For 10 Gbps unmetered, not many options under $600/mo comfortable with Tor
relays so I'm alternating between colocation and dedicated bare metal servers,
depending on location, hardware availability, price, support to bring my own
IPv4 and announce my ASN, some semblance of ASN and geographic diversity for
Tor, etc.
For 40 Gbps unmetered, not seeing much under $2k/mo.
Open to suggestions / guidance on network capacity, colocation, and bare metal
servers. Don't know what I don't know so maybe I should be asking other
questions?
When doing colocation, any suggestions on how best to set everything up? Router
or only layer 3 switch or put compute node directly on internet connection?
Worth using a transparent firewall/bridging, DMZ or NAT?
On Friday, February 21st, 2025 at 2:40 AM, mail--- via tor-relays
<tor-relays@lists.torproject.org> wrote:
> Hi,
>
>> Summary from your email - did I miss anything?
>
> Yes, with the general disclaimer (not to sound like a lawyer) that your
> mileage may vary. For example we run everything bare metal on FreeBSD and run
> a mix of guard/middle/exit relays. Running the same workload virtualized or
> on another operating system may impact the performance/overhead (either
> positively or negatively). Also your RAM budget of 4 GB per relay may be a
> bit on the safe side, I don't think it would hurt to lower this.
>
>> What are the primary factors that justify running up to two Tor relays per
>> physical core (leveraging SMT) versus a one-to-one mapping?
>
> Tor relays sadly don't scale well. They fluctuate on a daily basis (the Tor
> network as a whole does) and even their general utilization is kind of
> unpredictable. So I think there are two approaches to this:
>
> 1) Run 1 relay per physical core, accepting that your CPU will idle a large
> amount of the time (50%+ in our case).
>
> 2) Run multiple Tor relays per physical core until you saturate 90-95% of
> your CPU cycles, accepting additional system overhead/congestion.
>
> There is no right or wrong here.
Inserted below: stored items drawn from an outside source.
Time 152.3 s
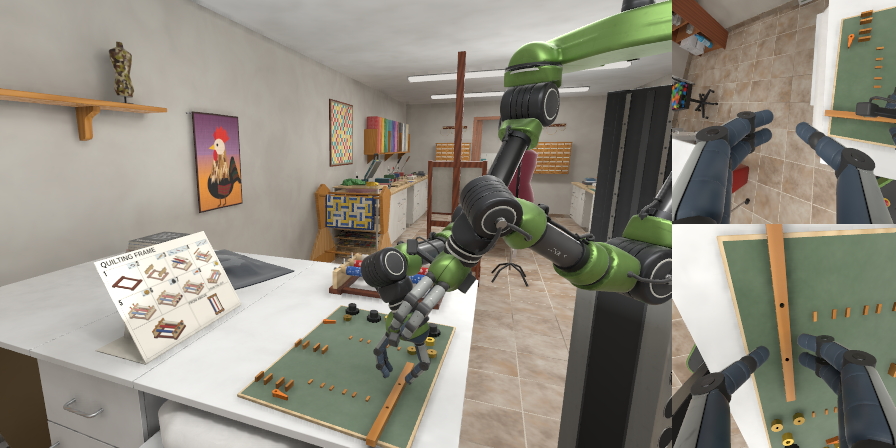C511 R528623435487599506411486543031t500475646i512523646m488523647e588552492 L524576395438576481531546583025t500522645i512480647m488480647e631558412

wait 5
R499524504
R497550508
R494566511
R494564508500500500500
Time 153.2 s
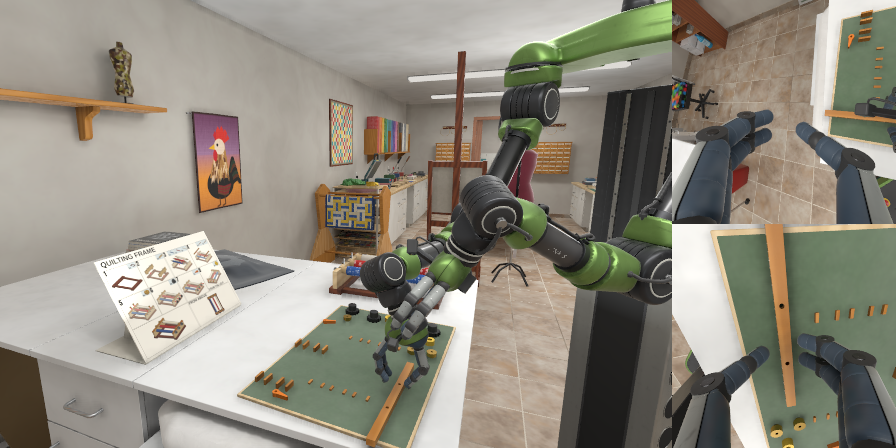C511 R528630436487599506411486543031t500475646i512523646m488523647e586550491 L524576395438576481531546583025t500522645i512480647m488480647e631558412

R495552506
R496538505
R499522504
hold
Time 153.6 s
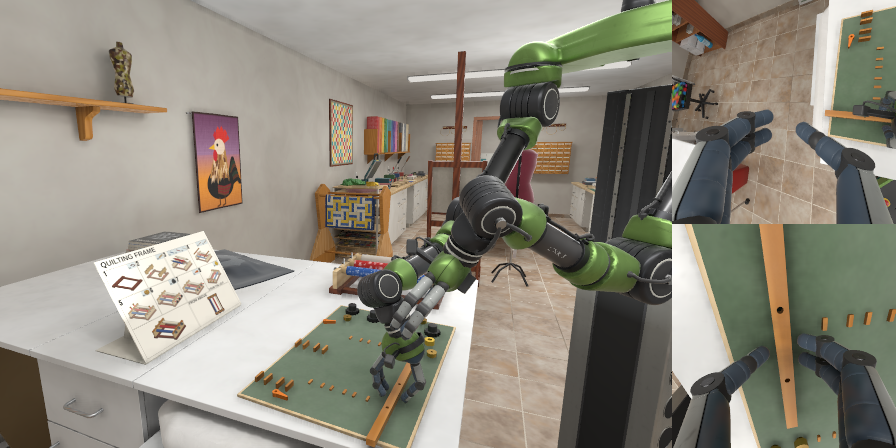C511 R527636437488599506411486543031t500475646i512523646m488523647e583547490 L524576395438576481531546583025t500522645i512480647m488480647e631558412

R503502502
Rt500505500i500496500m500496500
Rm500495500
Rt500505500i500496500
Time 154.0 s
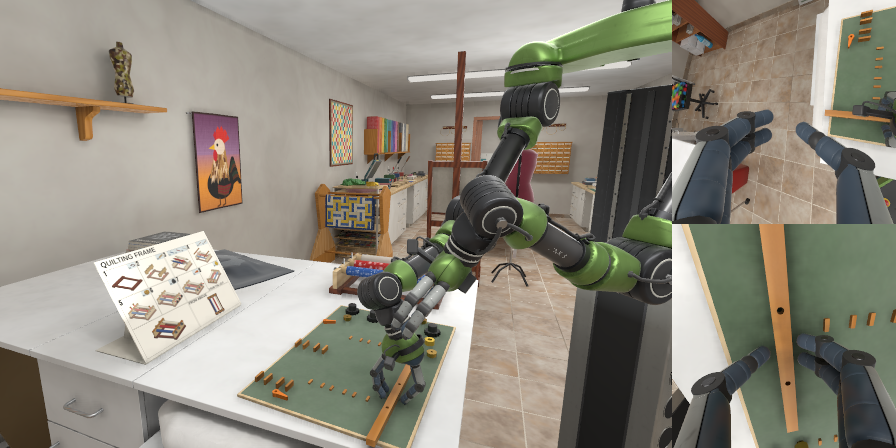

In our case we went with running multiple
> relays per core because we want to utilize the (very expensive) hardware we
> run on as much as possible. Every CPU cycle not spent on privacy enhancing
> services is a wasted CPU cycle from our point of view ;).
>
>> Is one-to-one mapping of Tor relay to core/thread the most compute- and
>> system-efficient approach?
>
> Yes, this should lower the amount of congestion (interrupts and stuff). In
> this sense it can also be beneficial to lock your NIC/irq threads to specific
> cores.
>
>> Are the clock speeds you listed base or turbo numbers (3.4, 2.25 and 2.0
>> Ghz)?
>
> Base indeed. No CPU is able to consistently maintain their turbo speed on
> this many cores. When all cores are utilized, the base speed pretty much is
> the max speed in practice.
>
>> From your real world scenario #2 and advice for the "fastest/best hardware",
>> would this type of server work well for a $20k budget?
>
> Looks like a capable server. That CPU looks powerful enough but keep in mind
> that it has a rather low clockspeed, so you will be running many medium speed
> relays. Nothing wrong with that since CPUs with this many cores simply
> don't/can't have high base clocks. Also I think 512 GB of RAM would be enough
> unless you run a *lot* of relays on it (which may be a viable strategy to
> utilize your CPU fully).
>
> Just a note: in my experience the Epyc platform (especially when self-build)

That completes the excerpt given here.